This new species exhibits distinctive morphological features, such as the flattened and expanded femur and tibia of the fore and mid legs. This feature suggests that the subgenual organ of Stephanidae likely developed during the Cretaceous. Additionally, the new species has a flattened and elliptical head, which is rarely found in extant species but reminiscent of the head shape of Lagenostephanus. A similar counterpart to its extremely swollen tibia can be found in the extant genus Madegafoenus; however, the swollen and multituberculate hind femur may be considered an autapomorphy. Combining these characteristics along with the results of the phylogenetic analysis, we assigned the new species and genus to the subfamily Lagenostephaninae Ge and Tan, subf. nov.

Figure 10. 

Habitus of Holotype ♀. Tumidistephanus prometheus Ge and Tan, sp. nov. A Photo of specimen. B Line drawing of habitus.

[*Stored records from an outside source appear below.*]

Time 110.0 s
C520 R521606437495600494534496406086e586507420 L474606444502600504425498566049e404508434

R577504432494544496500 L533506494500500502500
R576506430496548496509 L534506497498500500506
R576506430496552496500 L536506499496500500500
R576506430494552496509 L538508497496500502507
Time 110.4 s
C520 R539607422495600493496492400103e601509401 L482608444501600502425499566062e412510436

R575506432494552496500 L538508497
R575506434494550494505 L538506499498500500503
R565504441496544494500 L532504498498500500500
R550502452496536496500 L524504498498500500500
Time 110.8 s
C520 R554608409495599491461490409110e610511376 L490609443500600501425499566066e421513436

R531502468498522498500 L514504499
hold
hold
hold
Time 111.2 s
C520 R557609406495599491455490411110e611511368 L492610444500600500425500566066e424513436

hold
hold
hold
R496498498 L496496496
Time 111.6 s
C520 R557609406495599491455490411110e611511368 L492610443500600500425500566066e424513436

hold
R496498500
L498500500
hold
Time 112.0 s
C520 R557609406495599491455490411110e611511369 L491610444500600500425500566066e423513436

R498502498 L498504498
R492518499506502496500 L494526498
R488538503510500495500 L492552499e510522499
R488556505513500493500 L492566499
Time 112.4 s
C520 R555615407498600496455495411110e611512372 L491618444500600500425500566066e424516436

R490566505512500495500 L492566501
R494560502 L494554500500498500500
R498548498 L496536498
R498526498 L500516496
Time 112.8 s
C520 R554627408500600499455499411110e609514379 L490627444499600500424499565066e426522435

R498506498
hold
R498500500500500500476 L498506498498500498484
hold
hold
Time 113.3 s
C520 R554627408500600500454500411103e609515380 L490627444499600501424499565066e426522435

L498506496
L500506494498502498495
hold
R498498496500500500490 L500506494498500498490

Neurastephanus Ge and Tan, gen. nov.

https://zoobank.org/C615D4C7-32FB-442B-9F6A-38654EE7DC8E

Type species

Electrostephanus neovenatus Aguiar and Janzen, 1999.

Etymology

From “neura” (Latin for “vein”) and the generic name, Stephanus Jurine. The name refers to the peculiar venation of the type specimen. The gender of the name is masculine.

Diagnosis

Pronotum elongated, transversely rugose dorsally. Pronotal fold weakly developed with neck differentiated. Hind coxa strong, spindle shaped with its largely part smooth and shiny without transversely striate. Hind tibia with its median part moderately depressed. Hind tarsi 5-segmented. Forewing with vein 1-Rs shorter than 1-M; vein 2Rs+M distinct and elongate, non-connecting to 2-Rs and apical abscissa of vein M. Pterostigma comparatively wide, obtuse apically; vein 2Cub absent; vein A incomplete, only up to 1cu-a. Tergite I with tergum I and sternum I not fused, about 0.9 x as long as tergite II.

Remarks

Being a complex taxon that encompasses most Eocene crown wasps, the genus †Electrostephanus, presents challenges regarding its monophyly. van Achterberg (2002) claimed that the genus “is difficult to characterize and is mixed. Some species of the genus †Electrostephanus may belong to the subfamily Stephaninae.” Engel and Grimaldi (2004) separated the genus †Denaeostephanus from †Electrostephanus but Engel and Ortega-Blanco (2008) indicated that the remaining †Electrostephanus species are still heterogeneous in lineages, with †E. neovenatus being enigmatic. We found that the species †E. neovenatus (Aguiar and Janzen, 1999) differed distinctly from all its congeners. Phylogenetic analysis indicated that it is reasonable to include this species in a new genus †Neurastephanus Ge and Tan, gen. nov. under the subfamily †Lagenostephaninae Ge and Tan, subf. nov. with only its type species †N. neovenatus (Aguiar and Janzen, 1999) comb. nov.

Stephaninae Leach, 1815

= †Electrostephaninae Engel, 2005; Type genus: †Electrostephanus Brues, 1933

Electrostephanus Brues, 1933

Type species

Electrostephanus brevicornis Brues, 1933.

Diagnosis

Hind coxa without dorsal tooth; metafemur bidentate or tridentate; hind tarsus of female with five tarsomeres; Forewing with vein 1-M arched, and distinctly longer than 1m-cu; veins Rs+M and 1Cu parallel; vein 1Cu with spiny setae basally; vein 2Rs+M short, with slightly incisions between 2-RS and apical abscissa of vein M; 2Cua and 2Cub mostly present and tubular; hind wing with all veins absent except Sc+R present. Tergite I with tergum I and sternum I not fused. Tergite I nearly as long as Tergite II. Ovipositor sheath about as long as body length.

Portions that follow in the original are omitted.